Session: 101. Red Cells and Erythropoiesis, Structure and Function, Metabolism, and Survival, Excluding Iron: Mechanisms, Diagnosis and Treatment of Inherited
Hematology Disease Topics & Pathways:
HSCs, cell division, iPSCs, cell regulation, blood banking, red blood cells, Biological Processes, Technology and Procedures, Cell Lineage, erythropoiesis, hematopoiesis
Methods: Human erythroblasts, derived from peripheral blood of human donors, were transduced with a lentiviral vector expressing Bmi-1 to produce cultures of E3 cells. Following the transfer of proliferating E3 cells to differentiation culture conditions, we characterized changes in cell morphology and expression of erythroid cell surface markers CD49, CD71 and CD235a at various time points. Additionally, we tracked cells numbers, cell viability, and enucleation. At the end of the differentiation process we also analyzed cells for hemoglobinization and blood group expression and compared our results to the original donor cells. Culture conditions were optimized to increase the yield of viable and enucleated cells at the end of the differentiation process.
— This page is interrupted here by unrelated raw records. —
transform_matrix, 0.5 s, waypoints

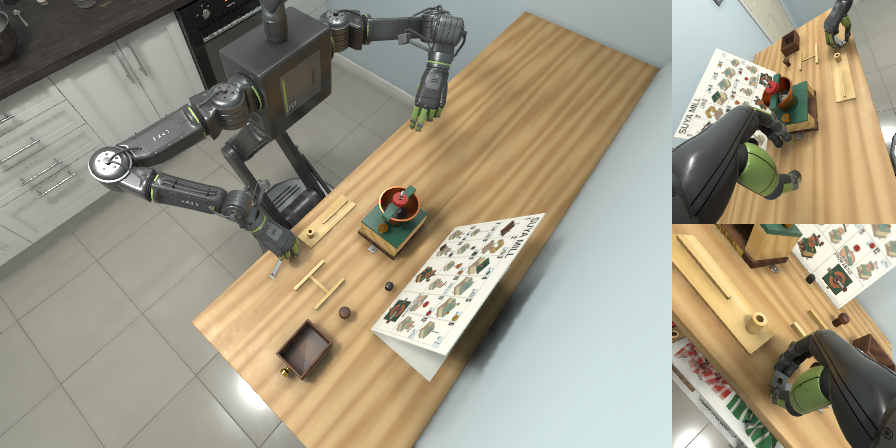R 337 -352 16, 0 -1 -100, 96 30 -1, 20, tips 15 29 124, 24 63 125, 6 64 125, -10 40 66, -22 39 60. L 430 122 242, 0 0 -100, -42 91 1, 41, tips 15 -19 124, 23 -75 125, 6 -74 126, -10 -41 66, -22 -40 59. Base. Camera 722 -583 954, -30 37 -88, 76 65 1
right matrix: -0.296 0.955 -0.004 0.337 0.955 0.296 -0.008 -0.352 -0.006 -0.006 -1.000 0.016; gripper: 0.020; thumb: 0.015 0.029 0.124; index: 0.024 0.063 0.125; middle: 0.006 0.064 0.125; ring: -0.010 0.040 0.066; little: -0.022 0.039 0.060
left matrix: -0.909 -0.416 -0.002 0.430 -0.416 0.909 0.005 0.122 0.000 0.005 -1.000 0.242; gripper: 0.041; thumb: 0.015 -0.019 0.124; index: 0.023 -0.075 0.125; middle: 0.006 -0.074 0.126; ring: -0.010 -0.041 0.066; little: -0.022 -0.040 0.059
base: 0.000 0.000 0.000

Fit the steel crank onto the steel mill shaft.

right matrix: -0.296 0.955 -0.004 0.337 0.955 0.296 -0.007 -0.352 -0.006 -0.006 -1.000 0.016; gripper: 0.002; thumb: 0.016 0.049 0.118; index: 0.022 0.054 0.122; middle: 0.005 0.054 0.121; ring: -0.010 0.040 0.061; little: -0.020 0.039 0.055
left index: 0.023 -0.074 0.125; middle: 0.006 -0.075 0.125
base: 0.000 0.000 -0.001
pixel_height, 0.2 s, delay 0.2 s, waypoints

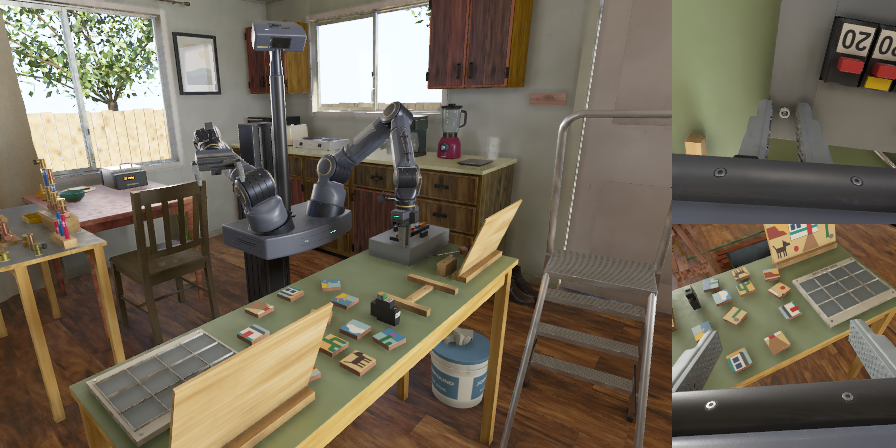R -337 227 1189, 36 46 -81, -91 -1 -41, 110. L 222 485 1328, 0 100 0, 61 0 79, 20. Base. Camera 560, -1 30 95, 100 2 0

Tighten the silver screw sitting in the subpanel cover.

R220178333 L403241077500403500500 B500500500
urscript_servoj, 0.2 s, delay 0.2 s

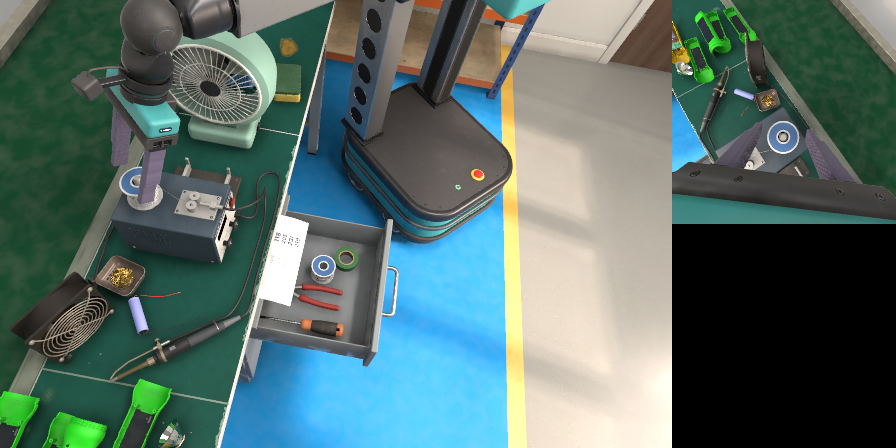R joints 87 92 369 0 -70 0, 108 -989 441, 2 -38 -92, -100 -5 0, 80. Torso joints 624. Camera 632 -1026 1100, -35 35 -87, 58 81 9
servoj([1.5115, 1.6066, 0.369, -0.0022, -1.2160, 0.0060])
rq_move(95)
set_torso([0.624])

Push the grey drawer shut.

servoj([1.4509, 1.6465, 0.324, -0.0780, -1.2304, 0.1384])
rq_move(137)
Findings: In vitro maturation and differentiation of Bmi-1-E3 cells is characterized by progressive enucleation (up to 50% of total erythroid cells in some experiments), as well as down-regulation of transferrin receptor (CD71) and α4 integrin (CD49d). As maturation progressed, cells also underwent additional changes including decrease in size, nuclear condensation, and accumulation of hemoglobin in the cytoplasm. We were able to optimize conditions to demonstrate that cells were terminally maturing over time in the culture system.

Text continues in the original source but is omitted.